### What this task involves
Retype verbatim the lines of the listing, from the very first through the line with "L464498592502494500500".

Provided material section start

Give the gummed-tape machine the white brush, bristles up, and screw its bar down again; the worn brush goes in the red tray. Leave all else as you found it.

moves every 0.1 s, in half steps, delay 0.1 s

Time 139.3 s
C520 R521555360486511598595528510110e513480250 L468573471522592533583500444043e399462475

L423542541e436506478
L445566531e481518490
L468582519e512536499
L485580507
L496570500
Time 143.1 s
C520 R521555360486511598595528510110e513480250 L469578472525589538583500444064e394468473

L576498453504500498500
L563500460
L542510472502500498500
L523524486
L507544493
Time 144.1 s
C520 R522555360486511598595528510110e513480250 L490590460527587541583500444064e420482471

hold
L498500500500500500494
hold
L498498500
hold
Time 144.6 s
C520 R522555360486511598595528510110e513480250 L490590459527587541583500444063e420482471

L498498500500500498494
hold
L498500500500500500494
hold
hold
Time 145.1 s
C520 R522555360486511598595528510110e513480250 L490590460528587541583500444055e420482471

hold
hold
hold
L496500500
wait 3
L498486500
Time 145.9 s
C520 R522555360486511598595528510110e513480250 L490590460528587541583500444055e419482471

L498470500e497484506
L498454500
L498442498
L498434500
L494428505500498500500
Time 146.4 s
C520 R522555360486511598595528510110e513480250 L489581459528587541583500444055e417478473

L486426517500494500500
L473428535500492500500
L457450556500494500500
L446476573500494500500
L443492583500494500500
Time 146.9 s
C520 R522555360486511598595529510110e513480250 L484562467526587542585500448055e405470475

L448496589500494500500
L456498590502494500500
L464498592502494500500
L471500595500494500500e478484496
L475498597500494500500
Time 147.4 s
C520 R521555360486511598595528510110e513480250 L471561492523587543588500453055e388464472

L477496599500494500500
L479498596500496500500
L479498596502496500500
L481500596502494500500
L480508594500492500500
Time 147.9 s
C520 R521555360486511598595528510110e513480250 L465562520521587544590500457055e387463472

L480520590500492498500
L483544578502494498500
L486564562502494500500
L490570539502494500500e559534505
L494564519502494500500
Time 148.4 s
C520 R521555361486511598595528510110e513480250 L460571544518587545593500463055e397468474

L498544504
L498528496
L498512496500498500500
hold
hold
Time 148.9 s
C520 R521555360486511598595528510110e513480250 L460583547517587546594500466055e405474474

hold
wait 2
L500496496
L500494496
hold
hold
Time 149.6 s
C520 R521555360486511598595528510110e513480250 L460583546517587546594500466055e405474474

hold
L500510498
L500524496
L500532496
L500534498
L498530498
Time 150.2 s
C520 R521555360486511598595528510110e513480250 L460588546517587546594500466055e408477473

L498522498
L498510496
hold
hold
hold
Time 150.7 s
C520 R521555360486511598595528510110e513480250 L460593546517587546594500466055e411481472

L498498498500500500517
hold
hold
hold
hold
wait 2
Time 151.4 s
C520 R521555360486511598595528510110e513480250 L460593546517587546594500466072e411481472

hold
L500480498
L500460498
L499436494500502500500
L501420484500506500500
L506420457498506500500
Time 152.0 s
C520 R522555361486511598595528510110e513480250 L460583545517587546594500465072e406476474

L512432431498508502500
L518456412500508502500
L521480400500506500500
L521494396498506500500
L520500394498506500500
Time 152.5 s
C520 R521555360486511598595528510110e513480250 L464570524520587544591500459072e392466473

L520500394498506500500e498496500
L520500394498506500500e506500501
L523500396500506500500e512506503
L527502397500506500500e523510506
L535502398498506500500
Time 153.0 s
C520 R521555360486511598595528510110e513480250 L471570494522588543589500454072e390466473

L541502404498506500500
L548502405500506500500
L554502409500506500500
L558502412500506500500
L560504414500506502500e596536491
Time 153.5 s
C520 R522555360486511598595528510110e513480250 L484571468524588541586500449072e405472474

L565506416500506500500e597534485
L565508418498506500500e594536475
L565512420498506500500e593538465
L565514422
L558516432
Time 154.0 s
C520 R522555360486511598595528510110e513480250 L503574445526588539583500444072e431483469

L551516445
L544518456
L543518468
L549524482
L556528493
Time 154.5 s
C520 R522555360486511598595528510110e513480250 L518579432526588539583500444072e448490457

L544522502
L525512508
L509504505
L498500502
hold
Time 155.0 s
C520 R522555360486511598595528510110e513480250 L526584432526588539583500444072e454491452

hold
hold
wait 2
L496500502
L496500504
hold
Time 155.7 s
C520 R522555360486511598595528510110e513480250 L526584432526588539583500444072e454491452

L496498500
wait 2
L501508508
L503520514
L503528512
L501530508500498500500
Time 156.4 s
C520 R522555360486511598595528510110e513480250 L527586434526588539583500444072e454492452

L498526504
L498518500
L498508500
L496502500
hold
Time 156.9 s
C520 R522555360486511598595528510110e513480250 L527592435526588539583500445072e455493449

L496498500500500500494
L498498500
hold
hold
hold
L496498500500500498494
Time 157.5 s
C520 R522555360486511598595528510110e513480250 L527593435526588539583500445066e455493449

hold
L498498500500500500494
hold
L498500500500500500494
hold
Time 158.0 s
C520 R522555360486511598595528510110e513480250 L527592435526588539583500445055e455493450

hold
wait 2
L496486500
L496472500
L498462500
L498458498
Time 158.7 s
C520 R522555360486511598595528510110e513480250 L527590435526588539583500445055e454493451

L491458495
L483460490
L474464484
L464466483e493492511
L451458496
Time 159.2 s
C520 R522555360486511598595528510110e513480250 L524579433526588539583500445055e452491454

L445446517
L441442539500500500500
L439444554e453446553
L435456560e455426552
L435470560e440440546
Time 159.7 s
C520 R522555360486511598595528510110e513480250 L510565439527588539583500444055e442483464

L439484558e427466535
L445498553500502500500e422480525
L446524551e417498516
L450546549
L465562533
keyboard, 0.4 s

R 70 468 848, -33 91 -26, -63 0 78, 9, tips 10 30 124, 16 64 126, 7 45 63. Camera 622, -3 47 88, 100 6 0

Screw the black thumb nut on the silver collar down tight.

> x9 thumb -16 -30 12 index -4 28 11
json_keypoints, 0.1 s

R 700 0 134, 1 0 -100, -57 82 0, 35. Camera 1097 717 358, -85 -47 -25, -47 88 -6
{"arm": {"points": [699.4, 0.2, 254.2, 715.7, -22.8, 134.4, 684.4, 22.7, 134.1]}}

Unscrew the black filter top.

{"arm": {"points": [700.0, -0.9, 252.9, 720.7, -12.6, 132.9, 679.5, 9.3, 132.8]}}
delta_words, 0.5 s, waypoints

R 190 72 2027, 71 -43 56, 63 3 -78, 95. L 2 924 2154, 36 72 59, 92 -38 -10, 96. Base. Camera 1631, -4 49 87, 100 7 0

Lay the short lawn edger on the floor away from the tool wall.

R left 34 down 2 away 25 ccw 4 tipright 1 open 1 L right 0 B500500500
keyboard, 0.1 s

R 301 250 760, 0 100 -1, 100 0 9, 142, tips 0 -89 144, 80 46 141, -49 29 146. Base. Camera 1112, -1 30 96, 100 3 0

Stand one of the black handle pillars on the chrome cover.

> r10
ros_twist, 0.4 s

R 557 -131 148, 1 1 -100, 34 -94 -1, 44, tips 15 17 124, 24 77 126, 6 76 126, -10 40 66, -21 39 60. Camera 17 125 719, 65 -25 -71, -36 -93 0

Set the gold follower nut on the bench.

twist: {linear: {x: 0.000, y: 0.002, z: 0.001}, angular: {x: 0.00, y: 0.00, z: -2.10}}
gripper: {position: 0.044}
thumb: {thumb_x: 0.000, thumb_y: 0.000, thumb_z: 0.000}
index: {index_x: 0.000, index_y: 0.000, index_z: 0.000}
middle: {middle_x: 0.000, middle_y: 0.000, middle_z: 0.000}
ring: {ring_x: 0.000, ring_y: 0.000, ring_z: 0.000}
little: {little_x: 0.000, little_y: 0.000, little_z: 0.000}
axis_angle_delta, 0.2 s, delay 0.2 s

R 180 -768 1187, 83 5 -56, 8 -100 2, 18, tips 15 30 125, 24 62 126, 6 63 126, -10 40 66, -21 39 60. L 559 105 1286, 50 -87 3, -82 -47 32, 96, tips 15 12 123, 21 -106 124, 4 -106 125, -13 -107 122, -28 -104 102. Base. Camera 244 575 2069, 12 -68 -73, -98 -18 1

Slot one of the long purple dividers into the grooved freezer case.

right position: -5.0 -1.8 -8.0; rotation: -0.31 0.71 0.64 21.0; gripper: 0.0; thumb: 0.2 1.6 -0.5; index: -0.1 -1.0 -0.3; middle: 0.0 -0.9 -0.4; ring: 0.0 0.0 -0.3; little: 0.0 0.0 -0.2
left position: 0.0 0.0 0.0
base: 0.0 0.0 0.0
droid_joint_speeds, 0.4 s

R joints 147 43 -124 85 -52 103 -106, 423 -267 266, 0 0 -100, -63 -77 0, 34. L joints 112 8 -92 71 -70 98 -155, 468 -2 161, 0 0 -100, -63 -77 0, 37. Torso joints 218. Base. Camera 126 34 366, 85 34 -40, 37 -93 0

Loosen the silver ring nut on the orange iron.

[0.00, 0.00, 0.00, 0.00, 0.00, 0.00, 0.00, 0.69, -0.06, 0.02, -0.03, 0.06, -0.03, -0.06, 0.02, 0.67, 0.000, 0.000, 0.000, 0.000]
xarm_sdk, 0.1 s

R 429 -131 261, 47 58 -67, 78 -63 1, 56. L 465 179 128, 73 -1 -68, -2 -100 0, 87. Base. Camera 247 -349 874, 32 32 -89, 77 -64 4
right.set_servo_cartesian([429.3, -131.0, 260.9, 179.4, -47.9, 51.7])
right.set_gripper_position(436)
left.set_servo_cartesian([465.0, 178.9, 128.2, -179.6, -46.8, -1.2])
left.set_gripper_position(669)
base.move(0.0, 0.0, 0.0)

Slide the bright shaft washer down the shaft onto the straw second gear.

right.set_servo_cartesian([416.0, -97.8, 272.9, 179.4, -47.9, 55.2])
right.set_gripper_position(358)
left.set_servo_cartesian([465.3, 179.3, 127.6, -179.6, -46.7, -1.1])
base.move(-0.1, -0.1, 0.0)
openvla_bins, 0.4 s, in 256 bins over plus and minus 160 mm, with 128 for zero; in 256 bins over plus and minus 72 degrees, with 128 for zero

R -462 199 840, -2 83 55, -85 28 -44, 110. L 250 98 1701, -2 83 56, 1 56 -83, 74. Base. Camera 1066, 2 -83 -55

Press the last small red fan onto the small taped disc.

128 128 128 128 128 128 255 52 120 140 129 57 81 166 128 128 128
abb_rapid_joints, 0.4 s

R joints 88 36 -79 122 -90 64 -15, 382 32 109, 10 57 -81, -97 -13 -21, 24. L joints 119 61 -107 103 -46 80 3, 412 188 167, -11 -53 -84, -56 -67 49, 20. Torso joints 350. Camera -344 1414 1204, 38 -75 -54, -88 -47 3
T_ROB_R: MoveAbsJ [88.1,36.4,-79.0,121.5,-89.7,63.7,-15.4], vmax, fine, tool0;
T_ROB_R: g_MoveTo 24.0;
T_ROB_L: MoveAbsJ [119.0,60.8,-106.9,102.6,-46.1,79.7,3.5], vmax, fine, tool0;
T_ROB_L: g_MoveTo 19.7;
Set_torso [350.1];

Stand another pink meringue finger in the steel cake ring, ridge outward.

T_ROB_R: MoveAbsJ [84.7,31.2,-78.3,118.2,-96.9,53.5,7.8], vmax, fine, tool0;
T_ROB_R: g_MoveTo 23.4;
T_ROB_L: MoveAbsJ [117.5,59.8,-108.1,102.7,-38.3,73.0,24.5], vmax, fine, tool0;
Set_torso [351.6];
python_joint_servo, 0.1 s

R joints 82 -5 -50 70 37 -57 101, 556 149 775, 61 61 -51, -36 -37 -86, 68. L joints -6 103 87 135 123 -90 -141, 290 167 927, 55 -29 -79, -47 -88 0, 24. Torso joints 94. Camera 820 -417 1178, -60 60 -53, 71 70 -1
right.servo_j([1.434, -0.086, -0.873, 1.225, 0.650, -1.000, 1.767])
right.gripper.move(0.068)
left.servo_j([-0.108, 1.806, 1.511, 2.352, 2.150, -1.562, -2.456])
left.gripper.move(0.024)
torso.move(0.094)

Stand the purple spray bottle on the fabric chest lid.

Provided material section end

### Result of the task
Give the gummed-tape machine the white brush, bristles up, and screw its bar down again; the worn brush goes in the red tray. Leave all else as you found it.

moves every 0.1 s, in half steps, delay 0.1 s

Time 139.3 s
C520 R521555360486511598595528510110e513480250 L468573471522592533583500444043e399462475

L423542541e436506478
L445566531e481518490
L468582519e512536499
L485580507
L496570500
Time 143.1 s
C520 R521555360486511598595528510110e513480250 L469578472525589538583500444064e394468473

L576498453504500498500
L563500460
L542510472502500498500
L523524486
L507544493
Time 144.1 s
C520 R522555360486511598595528510110e513480250 L490590460527587541583500444064e420482471

hold
L498500500500500500494
hold
L498498500
hold
Time 144.6 s
C520 R522555360486511598595528510110e513480250 L490590459527587541583500444063e420482471

L498498500500500498494
hold
L498500500500500500494
hold
hold
Time 145.1 s
C520 R522555360486511598595528510110e513480250 L490590460528587541583500444055e420482471

hold
hold
hold
L496500500
wait 3
L498486500
Time 145.9 s
C520 R522555360486511598595528510110e513480250 L490590460528587541583500444055e419482471

L498470500e497484506
L498454500
L498442498
L498434500
L494428505500498500500
Time 146.4 s
C520 R522555360486511598595528510110e513480250 L489581459528587541583500444055e417478473

L486426517500494500500
L473428535500492500500
L457450556500494500500
L446476573500494500500
L443492583500494500500
Time 146.9 s
C520 R522555360486511598595529510110e513480250 L484562467526587542585500448055e405470475

L448496589500494500500
L456498590502494500500
L464498592502494500500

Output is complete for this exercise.